Large land reclamations and man-made changes of hydrological regime in waterbodies during the 20th century in The Netherlands. Enclosed water indicated separately.

Not only did the total surface area of natural habitats decline, also the intensification of land use meant an enormous narrowing down of the variation in landscapes (Fig. 4). It is important to note that, with respect to wetland degradation, the greater part of this development has taken place within a period of no longer than 600 years. With respect to the impact on the vegetation, especially grassland communities were favoured (see van Eerden et al. 1996). The last 100 years were conclusive with respect to the capacity of Man to govern nature's forces.
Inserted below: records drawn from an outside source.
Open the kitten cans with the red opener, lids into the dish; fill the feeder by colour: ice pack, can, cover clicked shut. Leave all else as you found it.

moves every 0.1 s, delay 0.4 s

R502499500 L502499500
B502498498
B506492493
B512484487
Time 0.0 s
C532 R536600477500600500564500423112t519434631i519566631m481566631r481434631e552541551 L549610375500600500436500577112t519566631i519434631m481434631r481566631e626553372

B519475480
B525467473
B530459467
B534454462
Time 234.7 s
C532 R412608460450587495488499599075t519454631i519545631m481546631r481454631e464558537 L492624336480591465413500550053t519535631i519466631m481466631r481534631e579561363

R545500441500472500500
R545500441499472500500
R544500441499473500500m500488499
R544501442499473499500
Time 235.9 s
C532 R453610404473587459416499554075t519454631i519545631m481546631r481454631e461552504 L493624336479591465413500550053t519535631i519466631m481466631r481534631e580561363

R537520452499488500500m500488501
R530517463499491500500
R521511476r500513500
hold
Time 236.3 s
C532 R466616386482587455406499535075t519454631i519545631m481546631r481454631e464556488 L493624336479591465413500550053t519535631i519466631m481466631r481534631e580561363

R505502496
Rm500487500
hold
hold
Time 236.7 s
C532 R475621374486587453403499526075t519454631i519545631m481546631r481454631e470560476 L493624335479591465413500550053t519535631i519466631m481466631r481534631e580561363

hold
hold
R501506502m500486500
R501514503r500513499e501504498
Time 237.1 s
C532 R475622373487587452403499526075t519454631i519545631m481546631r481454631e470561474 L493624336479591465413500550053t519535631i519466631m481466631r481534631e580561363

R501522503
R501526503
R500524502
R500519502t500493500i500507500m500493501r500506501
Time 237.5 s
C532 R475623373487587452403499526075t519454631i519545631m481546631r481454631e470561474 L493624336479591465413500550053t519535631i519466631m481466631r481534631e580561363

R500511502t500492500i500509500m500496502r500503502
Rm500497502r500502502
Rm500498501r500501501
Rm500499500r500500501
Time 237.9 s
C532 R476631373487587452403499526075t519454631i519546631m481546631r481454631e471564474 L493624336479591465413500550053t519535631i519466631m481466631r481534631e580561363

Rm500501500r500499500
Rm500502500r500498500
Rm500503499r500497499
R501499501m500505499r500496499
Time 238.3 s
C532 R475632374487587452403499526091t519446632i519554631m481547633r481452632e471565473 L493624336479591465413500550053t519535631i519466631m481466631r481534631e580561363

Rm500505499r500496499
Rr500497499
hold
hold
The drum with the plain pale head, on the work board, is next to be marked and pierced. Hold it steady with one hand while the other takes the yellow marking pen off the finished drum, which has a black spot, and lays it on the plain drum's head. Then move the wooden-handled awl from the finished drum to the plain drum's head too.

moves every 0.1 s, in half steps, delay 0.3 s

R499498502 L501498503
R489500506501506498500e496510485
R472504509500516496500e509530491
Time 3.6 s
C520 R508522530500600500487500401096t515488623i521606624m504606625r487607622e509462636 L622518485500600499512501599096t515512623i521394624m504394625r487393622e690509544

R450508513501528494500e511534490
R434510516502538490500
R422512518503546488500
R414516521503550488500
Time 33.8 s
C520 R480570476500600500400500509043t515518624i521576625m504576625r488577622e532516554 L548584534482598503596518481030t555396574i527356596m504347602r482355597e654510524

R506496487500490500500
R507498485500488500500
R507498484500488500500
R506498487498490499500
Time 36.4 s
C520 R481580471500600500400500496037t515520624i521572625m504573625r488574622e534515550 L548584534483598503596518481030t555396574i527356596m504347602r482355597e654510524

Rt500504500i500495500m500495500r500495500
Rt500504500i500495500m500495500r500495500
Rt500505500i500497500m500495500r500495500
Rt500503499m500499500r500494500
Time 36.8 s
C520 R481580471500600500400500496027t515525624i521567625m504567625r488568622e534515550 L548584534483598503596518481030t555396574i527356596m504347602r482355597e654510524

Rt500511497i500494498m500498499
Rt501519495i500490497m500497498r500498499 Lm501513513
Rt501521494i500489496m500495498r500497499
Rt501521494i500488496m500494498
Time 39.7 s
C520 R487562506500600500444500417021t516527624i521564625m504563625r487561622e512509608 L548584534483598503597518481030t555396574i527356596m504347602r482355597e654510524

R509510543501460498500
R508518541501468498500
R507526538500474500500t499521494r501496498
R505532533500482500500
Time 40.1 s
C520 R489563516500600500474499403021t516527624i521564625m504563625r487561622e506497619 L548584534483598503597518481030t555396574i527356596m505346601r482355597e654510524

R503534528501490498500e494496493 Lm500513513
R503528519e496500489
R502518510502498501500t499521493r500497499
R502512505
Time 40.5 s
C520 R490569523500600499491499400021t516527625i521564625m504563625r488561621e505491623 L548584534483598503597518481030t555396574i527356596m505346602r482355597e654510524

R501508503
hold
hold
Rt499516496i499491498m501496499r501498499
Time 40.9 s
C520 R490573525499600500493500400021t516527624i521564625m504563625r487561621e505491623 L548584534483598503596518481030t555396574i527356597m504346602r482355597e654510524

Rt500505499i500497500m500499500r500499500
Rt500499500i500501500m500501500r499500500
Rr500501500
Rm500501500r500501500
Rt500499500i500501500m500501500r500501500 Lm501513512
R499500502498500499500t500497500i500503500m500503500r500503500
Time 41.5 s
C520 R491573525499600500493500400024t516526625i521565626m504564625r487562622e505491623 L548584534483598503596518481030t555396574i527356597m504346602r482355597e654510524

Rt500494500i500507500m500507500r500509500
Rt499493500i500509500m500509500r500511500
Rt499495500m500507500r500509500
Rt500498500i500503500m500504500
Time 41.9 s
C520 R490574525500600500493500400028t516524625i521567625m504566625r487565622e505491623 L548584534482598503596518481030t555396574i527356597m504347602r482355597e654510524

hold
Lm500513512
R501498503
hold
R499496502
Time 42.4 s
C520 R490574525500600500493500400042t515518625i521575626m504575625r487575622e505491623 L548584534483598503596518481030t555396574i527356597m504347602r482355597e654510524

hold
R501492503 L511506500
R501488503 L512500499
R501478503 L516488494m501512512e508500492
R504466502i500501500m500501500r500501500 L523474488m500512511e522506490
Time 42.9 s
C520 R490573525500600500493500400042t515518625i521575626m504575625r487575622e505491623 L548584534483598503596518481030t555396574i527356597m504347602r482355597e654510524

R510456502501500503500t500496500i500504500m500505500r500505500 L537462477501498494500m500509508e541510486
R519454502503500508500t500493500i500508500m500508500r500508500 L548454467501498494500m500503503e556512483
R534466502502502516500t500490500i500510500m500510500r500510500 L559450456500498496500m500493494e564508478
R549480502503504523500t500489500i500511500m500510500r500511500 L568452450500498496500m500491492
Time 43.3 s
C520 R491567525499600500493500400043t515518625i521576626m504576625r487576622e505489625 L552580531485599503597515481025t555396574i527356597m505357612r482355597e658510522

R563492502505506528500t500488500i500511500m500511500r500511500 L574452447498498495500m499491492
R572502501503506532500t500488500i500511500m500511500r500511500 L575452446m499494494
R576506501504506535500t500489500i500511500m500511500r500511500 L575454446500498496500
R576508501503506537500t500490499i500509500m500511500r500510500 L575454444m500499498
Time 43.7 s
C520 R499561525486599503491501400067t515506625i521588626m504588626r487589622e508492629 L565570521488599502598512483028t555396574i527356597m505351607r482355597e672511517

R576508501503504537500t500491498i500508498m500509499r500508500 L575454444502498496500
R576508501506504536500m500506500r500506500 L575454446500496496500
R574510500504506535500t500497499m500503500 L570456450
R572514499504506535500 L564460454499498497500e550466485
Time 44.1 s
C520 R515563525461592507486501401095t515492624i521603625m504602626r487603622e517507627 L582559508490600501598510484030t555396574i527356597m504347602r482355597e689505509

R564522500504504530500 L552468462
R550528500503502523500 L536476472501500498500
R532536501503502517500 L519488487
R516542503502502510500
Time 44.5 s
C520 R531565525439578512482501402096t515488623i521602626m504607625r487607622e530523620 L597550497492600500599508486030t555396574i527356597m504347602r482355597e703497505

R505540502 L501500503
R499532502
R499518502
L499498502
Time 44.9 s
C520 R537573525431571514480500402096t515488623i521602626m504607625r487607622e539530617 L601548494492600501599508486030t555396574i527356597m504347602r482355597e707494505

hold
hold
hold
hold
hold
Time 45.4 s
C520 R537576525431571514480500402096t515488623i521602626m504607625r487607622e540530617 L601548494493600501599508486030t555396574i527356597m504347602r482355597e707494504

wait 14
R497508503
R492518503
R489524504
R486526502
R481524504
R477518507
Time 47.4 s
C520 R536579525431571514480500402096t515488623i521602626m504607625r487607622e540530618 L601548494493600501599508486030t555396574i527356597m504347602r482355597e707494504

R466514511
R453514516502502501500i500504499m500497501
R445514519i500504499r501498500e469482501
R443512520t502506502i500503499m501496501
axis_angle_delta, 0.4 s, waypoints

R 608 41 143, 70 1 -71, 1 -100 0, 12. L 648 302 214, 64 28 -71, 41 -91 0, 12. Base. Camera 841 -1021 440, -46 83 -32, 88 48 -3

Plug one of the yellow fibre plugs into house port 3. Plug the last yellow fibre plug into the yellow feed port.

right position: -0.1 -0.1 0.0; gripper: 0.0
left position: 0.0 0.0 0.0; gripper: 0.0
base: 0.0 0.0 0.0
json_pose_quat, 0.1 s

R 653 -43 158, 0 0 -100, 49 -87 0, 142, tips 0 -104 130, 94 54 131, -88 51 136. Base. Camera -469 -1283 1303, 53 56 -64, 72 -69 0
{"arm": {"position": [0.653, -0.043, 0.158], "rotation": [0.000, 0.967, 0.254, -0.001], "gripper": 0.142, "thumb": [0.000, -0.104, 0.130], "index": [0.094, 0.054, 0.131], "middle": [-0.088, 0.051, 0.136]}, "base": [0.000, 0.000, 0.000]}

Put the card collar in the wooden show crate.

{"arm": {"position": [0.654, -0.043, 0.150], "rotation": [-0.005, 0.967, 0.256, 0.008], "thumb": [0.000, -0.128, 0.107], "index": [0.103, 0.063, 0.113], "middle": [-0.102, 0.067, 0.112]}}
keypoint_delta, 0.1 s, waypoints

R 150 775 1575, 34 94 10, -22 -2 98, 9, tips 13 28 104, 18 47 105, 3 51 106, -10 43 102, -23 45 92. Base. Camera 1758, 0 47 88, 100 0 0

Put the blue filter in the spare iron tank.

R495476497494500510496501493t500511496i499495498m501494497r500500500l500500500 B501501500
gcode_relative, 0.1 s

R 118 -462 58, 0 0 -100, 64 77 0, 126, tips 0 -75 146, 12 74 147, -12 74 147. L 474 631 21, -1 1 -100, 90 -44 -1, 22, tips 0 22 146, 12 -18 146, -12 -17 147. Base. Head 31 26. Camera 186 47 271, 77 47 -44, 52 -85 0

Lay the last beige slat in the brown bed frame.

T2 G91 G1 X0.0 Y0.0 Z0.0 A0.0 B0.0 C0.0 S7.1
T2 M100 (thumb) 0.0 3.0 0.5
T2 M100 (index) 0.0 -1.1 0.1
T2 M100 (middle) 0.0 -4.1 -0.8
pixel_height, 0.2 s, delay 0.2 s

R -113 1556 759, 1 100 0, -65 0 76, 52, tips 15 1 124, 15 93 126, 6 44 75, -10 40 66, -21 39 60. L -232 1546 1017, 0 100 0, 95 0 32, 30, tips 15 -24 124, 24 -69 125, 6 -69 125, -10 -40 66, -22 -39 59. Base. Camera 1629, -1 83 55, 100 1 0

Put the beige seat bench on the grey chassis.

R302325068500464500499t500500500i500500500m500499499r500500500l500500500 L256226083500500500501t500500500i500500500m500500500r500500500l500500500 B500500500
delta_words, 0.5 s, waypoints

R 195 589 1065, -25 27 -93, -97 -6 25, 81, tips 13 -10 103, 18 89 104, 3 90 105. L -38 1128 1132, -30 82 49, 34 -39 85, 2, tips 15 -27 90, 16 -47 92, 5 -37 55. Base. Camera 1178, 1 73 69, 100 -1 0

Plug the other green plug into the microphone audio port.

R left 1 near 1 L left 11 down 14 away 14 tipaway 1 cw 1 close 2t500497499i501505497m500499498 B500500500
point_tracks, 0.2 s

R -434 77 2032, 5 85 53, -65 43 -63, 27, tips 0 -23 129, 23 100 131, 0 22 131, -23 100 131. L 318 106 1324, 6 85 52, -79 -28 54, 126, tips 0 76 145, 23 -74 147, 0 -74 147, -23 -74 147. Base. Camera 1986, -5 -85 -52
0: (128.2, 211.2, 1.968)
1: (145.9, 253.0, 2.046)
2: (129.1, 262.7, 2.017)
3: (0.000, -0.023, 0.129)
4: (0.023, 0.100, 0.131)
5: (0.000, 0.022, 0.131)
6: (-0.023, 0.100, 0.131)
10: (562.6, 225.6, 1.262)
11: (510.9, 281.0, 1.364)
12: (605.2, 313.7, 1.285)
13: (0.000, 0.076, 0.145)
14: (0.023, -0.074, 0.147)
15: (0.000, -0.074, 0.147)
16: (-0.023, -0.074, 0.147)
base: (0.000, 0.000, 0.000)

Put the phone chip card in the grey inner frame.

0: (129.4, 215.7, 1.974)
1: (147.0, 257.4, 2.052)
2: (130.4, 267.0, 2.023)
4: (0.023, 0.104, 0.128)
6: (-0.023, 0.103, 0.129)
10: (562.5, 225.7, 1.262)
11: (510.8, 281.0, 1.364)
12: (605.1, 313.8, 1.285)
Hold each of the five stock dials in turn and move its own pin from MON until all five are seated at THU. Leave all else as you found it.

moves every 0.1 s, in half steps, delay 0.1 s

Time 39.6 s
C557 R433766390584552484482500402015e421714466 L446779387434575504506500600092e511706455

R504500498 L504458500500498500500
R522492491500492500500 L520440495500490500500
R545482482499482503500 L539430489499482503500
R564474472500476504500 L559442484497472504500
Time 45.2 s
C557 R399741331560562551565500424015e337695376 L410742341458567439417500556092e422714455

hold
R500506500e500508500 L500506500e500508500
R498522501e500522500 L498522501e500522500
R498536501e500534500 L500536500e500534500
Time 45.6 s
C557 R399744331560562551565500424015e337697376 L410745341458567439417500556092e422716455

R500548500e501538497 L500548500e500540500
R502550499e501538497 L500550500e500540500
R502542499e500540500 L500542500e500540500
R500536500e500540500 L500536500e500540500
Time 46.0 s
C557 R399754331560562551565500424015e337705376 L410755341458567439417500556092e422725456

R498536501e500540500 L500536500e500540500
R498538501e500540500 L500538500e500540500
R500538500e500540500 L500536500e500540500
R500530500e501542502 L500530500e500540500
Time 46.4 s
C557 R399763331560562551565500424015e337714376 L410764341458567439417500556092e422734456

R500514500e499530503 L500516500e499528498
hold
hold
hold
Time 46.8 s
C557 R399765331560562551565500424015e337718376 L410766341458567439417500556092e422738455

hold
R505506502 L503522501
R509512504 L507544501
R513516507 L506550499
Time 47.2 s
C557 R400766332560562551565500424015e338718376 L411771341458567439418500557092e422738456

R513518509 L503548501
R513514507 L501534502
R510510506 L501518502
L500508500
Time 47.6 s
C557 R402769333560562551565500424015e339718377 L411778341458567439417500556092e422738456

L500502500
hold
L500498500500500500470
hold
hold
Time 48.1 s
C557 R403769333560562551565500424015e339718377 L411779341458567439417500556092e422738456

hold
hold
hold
A reconstruction of abundance of wetland birds

PREHISTORIC DATA

Data of avian finds in prehistoric human settlements in The Netherlands provide information about species composition in different eras. The first finds are available from the period 4000–2000 BC. Clason & Prummel (1979) present data about 33 species of waterbirds identified in human settlements. Except for the seaducks Melanitta nigra and M. fusca, the Gadwall Anas strepera, the Eurasian Coot Fulica atra and the Purple Heron Ardea purpurea which are lacking from this list, virtually all species described are still present in considerable numbers today. The only two species which were present in prehistoric times, but became extinct later on, are, according to the finds, a pelican (probably Dalmatian Pelican Pelecanus crispus) and the Great Egret Casmerodius albus, both species of large-scale fresh and brackish water marshes. Also Squacco Heron Ardeola ralloides and possibly Little Egret Egretta garzetta have become extinct as breeding birds (Vera 1988).

Figure 4.

Development of habitat composition in historical time (A) in terms of major landscape types, and (B) scaled by degree of ‘naturalness’ in the same area and for the same time series as depicted in Figure 3.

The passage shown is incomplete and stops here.